Wat is een supracondylaire fractuur?
Een supracondylaire fractuur is een soort botbreuk die de humerus in de bovenarm treft. Vernoemd naar de locatie van deze specifieke pauze, treedt een supracondylaire fractuur net boven de epicondyles van de humerus op. De epicondyles zijn het paar afgeronde botachtige prominente aan de onderkant van het humerusbot, net boven het ellebooggewricht. Vaak gezien bij kinderen, maar relatief ongewoon bij volwassenen, omvat de supracondylaire fractuur meestal een achterste breuk van het bot, waarin het bot afbreekt in een achterwaartse richting.
Meestal veroorzaakt door een val waarin een poging wordt gedaan om zichzelf te vangen op iemands hand op iemands hand op iemands hand te vangen op iemands hand. Een supracondylaire fractuur treedt op wanneer, bij het uitrekken van de hand om zich te schrappen tegen de impact van vallen, de elleboog hyperextended of rechtstreeks rechtvaardigt buiten zijn normale bewegingsbereik. De humerus absorbeert vervolgens de impact van de val en in 80Percentage van de gevallen klikt posterieur, een verwonding die bekend staat als een uitbreidingsfractuur.

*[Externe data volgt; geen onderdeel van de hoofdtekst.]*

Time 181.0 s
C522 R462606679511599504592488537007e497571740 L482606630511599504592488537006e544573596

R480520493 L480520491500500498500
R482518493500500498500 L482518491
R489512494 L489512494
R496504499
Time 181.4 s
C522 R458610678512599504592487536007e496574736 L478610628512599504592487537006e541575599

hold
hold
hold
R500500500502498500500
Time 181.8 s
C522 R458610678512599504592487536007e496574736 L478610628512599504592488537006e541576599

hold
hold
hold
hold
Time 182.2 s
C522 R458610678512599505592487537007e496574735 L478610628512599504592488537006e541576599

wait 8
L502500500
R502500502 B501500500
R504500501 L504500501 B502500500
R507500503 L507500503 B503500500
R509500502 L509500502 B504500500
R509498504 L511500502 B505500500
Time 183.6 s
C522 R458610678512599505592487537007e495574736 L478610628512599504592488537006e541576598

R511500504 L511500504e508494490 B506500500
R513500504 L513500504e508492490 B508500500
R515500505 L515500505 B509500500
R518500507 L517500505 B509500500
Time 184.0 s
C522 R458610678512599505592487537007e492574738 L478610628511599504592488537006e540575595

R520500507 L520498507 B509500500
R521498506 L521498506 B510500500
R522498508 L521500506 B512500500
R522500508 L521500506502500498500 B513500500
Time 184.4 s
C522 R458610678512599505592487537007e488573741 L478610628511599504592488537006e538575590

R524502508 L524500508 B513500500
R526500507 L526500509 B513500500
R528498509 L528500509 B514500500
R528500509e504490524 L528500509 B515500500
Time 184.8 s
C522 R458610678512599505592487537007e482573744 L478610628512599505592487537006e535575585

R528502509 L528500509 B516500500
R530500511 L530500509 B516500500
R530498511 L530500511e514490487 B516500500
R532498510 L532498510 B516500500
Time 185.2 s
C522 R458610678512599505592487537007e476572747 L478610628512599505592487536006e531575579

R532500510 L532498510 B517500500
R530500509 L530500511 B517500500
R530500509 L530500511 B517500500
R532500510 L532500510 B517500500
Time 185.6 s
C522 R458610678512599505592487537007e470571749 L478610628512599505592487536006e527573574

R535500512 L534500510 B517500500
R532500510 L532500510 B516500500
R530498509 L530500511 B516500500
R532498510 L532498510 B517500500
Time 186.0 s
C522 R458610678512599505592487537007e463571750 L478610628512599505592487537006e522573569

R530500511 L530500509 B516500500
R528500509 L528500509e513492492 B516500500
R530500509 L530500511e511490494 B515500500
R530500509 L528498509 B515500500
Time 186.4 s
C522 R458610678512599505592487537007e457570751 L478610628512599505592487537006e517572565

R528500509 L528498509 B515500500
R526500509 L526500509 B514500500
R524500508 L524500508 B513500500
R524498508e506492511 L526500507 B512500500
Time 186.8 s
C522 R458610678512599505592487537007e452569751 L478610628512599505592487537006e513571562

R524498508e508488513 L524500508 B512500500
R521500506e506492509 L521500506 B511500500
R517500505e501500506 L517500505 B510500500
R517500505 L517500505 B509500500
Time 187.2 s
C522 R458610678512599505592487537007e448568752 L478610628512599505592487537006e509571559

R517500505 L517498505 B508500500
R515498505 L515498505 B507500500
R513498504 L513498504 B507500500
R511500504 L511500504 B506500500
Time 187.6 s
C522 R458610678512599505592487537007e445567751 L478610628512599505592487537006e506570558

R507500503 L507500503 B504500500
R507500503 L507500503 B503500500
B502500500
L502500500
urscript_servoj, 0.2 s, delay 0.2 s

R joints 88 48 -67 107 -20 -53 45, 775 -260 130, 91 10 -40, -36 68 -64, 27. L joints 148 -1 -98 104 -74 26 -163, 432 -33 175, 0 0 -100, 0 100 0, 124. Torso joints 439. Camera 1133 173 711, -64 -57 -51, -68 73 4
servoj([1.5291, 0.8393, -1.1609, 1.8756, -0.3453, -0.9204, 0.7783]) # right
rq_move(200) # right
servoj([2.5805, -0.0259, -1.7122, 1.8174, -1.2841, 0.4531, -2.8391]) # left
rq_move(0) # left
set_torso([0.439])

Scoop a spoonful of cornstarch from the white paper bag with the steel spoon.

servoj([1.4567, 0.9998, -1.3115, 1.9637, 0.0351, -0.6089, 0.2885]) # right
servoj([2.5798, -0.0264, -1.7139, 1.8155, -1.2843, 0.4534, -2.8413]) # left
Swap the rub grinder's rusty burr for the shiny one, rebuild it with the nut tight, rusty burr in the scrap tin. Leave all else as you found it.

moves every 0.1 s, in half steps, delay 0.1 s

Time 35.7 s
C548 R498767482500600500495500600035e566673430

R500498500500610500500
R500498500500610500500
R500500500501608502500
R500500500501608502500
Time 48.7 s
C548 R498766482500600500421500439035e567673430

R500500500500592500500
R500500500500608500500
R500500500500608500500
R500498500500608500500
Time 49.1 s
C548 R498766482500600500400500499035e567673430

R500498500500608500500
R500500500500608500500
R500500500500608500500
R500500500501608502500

Minder veel voorkomende soorten supracondylaire breuk zijn het flexietype, waarin het bot naar voren snapt, evenals de verplaatsingsbreuk. Een verplaatsingsbreuk treedt op wanneer de gescheiden delen van bot enigszins langs elkaar glijden. Dit treedt meestal op waar het distale of lagere deel van de bot achteruit glijdt, maar het kan ook worden gepaard met een verschuiving naar het lichaam of weg van het lichaam, of door een rotatie. In de meeste gevallen toont de pauze een combinatie van extensiefractuur en posterieure verplaatsing. Maar liefst 21 procent van de gevallen gaat ook gepaard met andere complicaties zoals schade aan de nabijgelegen brachiale slagader of mediane zenuw.
Wanneer een supracondylaire breuk optreedt, is de humerus gebroken, maar het ellebooggewricht blijft in het algemeen intact. Dit gewricht wordt gevonden op de afgeronde basis van de humerus waarE Het bot past in een halfcirkelvormige inkeping in de bovenkant van het ulna-bot, in de vorm van een halve maan, de semilunar of trochleaire inkeping genoemd. Terwijl de arm zich rechtzetten, kromt het gebogen bovenste gedeelte van de ulna boven de inkeping bekend als het Olecranon -proces in een niche in de humerus tussen de twee epicondyles, een ruimte die bekend staat als de trochlea. Flexibele ligamenten die de botten bij elkaar houden bij de ellebooghulp bij de opname van de impact van de val, terwijl de rigide humerus de dupe wordt van de impact. Het resultaat is dat het bot afbreekt net boven het gewricht waar het smaller en zwakker is, een verwonding die zich voordoet met pijn en een vermogen om de elleboog te verplaatsen en die onmiddellijke medische hulp vereist.